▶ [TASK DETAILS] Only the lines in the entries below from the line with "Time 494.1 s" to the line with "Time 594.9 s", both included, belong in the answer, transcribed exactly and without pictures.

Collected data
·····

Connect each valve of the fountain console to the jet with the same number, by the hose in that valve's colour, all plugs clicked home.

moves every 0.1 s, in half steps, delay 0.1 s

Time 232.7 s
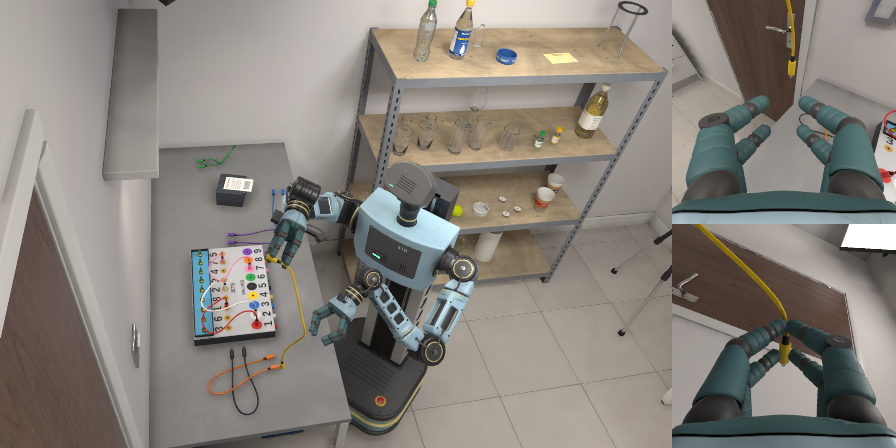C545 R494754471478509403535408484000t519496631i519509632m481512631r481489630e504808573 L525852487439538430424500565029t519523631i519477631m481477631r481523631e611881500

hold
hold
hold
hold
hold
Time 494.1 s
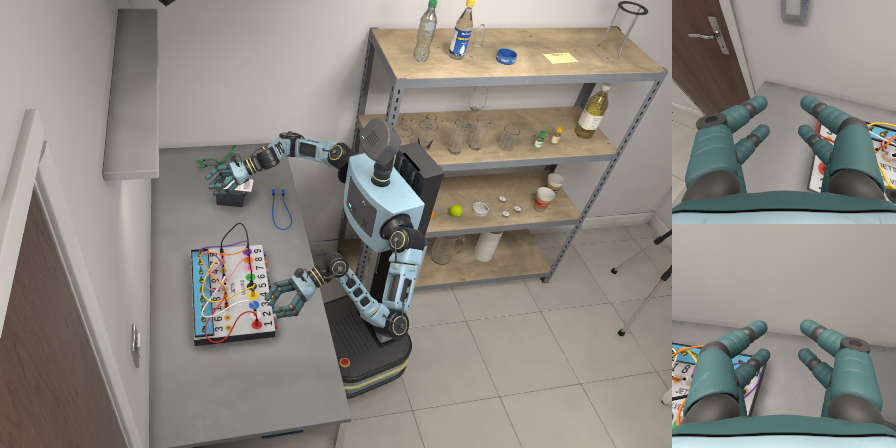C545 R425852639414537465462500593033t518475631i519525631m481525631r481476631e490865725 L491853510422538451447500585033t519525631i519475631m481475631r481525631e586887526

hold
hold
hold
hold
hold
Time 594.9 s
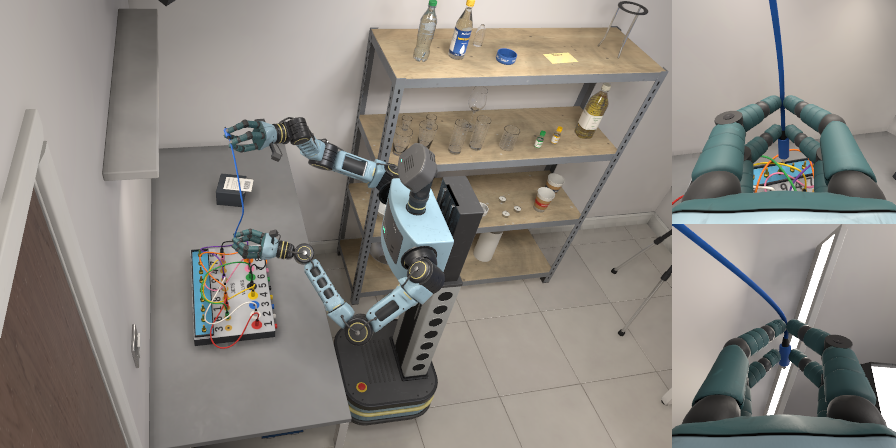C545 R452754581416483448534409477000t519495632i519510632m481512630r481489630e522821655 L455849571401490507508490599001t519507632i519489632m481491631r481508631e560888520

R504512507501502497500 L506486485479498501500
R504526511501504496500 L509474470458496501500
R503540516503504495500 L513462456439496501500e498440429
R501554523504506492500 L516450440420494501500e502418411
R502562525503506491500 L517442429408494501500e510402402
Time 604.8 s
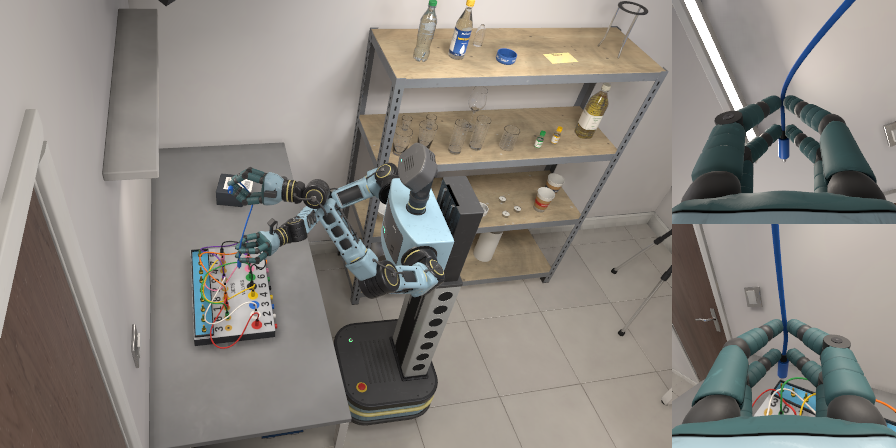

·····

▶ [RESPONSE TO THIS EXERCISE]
Time 494.1 s
C545 R425852639414537465462500593033t518475631i519525631m481525631r481476631e490865725 L491853510422538451447500585033t519525631i519475631m481475631r481525631e586887526

hold
hold
hold
hold
hold
Time 594.9 s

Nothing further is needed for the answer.